LA GARITTA DI SAN GIORGIO
Anna Cervellati
Guardo. Guardo i raggi del sole che accarezzano i mattoni in pietra a vista ed illuminano quella scritta che, eterna come Roma, non dimostra affatto i suoi quattrocento anni. “JVULIO CARD SACCHETTO LEG”: queste le parole incise su pietra bianca nel barbacane di San Giorgio.
Parole impermeabili che stanno incise, parole che hanno affrontato le intemperie, parole antisismiche capaci di sopravvivere ai terremoti, parole che restano custodi del passato. Alzo gli occhi e sopra a quella scritta scopro lei con le sue forme curvilinee, la sua massiccia presenza, il suo colore rossastro: lei, la sola garitta rimasta sui nove chilometri di mura.
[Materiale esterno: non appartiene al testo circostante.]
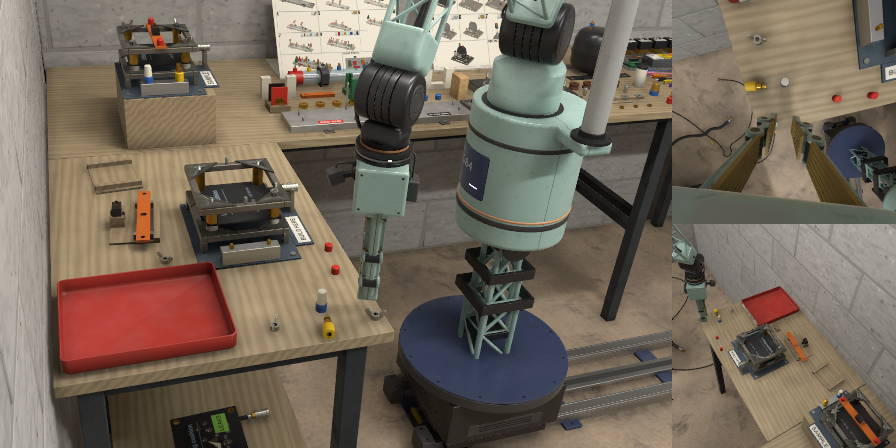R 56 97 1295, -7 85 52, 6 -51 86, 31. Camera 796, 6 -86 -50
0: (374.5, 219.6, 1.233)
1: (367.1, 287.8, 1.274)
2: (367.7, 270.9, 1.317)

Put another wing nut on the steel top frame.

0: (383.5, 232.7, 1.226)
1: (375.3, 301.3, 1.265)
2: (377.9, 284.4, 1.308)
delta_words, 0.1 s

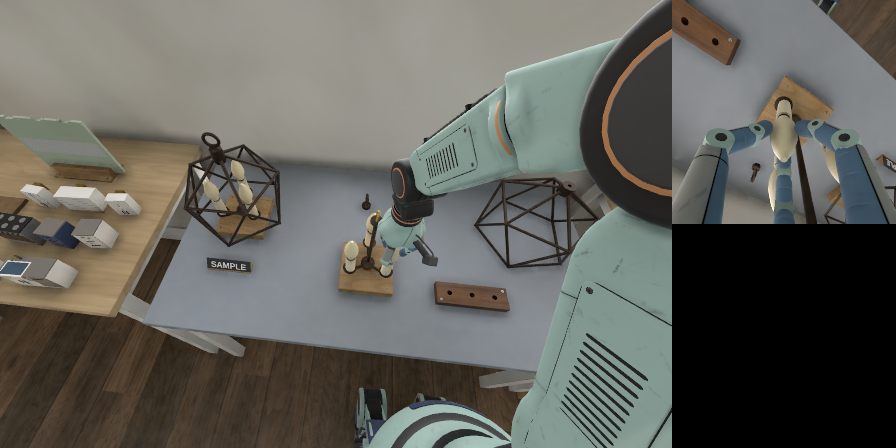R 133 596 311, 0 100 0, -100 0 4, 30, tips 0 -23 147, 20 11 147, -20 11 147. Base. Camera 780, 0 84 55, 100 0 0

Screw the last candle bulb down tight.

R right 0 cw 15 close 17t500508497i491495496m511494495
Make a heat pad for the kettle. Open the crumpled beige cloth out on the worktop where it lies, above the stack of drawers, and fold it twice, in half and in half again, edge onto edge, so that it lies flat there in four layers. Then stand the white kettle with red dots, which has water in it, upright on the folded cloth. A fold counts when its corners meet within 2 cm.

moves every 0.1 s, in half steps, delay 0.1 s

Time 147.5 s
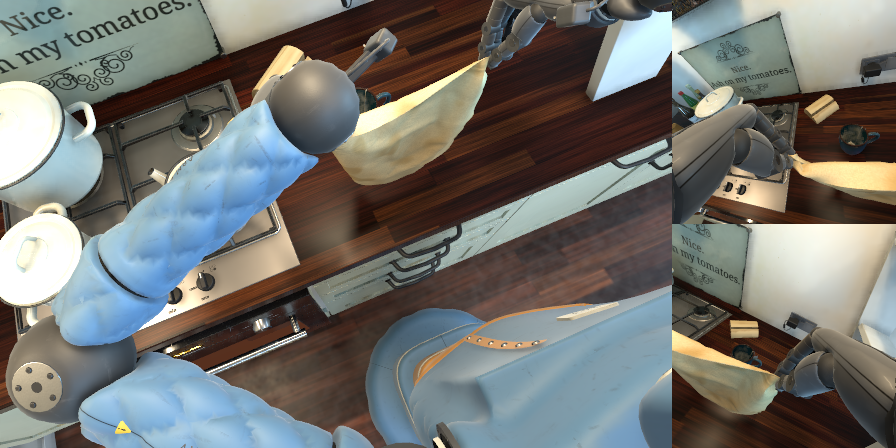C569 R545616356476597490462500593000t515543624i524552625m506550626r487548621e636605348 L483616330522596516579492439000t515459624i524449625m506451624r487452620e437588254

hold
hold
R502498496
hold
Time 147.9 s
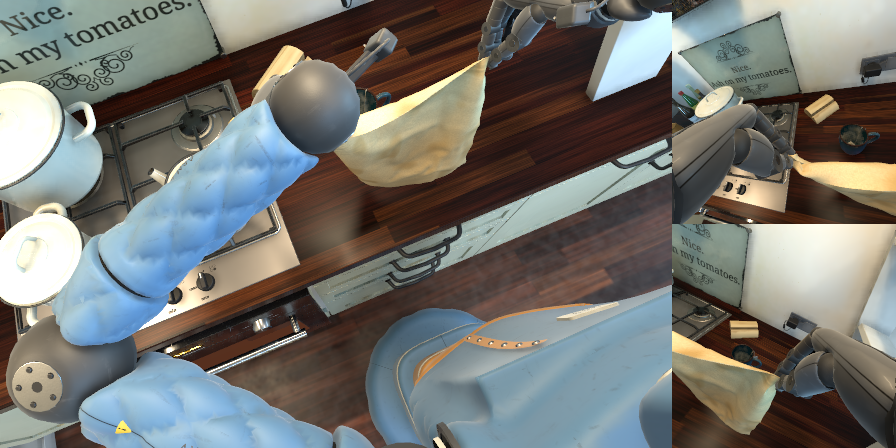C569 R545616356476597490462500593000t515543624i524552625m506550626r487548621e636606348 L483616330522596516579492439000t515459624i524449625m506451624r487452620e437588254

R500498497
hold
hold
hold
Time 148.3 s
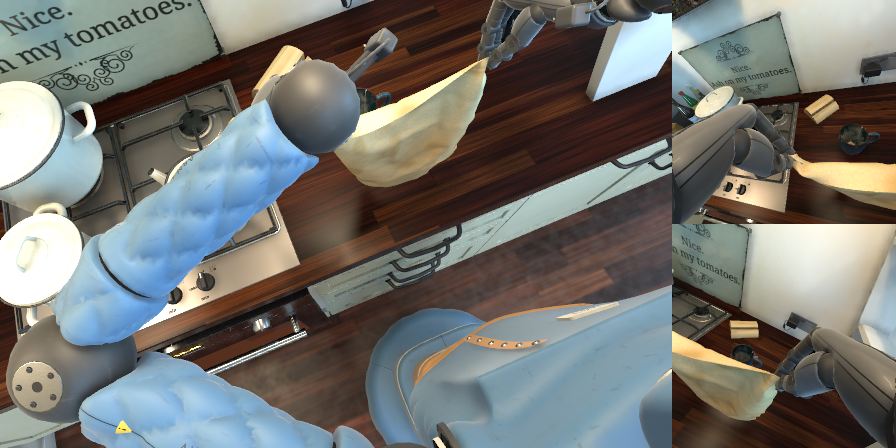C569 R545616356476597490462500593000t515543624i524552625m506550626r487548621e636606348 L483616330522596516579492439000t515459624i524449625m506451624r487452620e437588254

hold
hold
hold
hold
Vedo. Vedo i raggi del sole penetrare nella stretta feritoia come se volessero riscaldare un luogo che se avesse voce potrebbe raccontare di un freddo dolore, di umide paure, di gelo, di tiepide speranze, di attese.
Immagino. Immagino fucili appoggiati su quella feritoia da soldati che tenevano nel cuore il desiderio di diventare padri e di riabbracciare una madre e con lei ciò che ogni madre dovrebbe rappresentare: riparo, certezza e vita. Parole e speranze che ogni guerra cancella.
Osservo. Osservo l’ombra delle foglie che sembrano lunghe mani dalle dita affusolate proiettarsi sul barbacane: macchie verdi, allungate, che sembrano solleticare il marrone (rossastro) dei mattoni.
Sento. Sento lo scricchiolio delle foglie secche che si frantumano ad ogni passo e restano ferme sul terreno come coriandoli gialli e verdi lanciati festosi da bambini mascherati.
Sotto al barbacane di San Giorgio c’è il carnevale della natura!
Avverto. Avverto l’odore di muschio insieme una tiepida umidità che accetta di essere timidamente riscaldata dal sole di febbraio e il pulviscolo nell’aria sollevato dai passi veloci dei podisti, che si allenano lungo quel circuito fortificato.
“Prof, guardi… siamo qui!”, alcune dita frenetiche indicano il punto esatto sulla mappa. Il vociare dei ragazzi indirizza il mio sguardo al cartello che, posto al di là della strada, segnala il percorso di un tratto di sottomura. Cartello sgualcito che nella mia mente si contrappone all’eternità della scritta JULIO CARD SACCHETTO LEG incisa sul marmo.
Immagini di tempi diversi.
Tempi in cui si costruiva per mantenere, per fare durare, contro tempi in cui di costruisce per usare e consumare. Tempi in cui si manteneva tutto anche in periodi complicati, contro tempi in cui si tende a consumare tutto, anche i rapporti più profondi.
Guardo quelle due tipologie di scritte così diverse, mi pulisco gli occhiali e penso che dovrò lavorare per insegnare e soprattutto testimoniare ai miei ragazzi ciò che nella società manca: impegno e costanza per mantenere negli anni ciò che conta.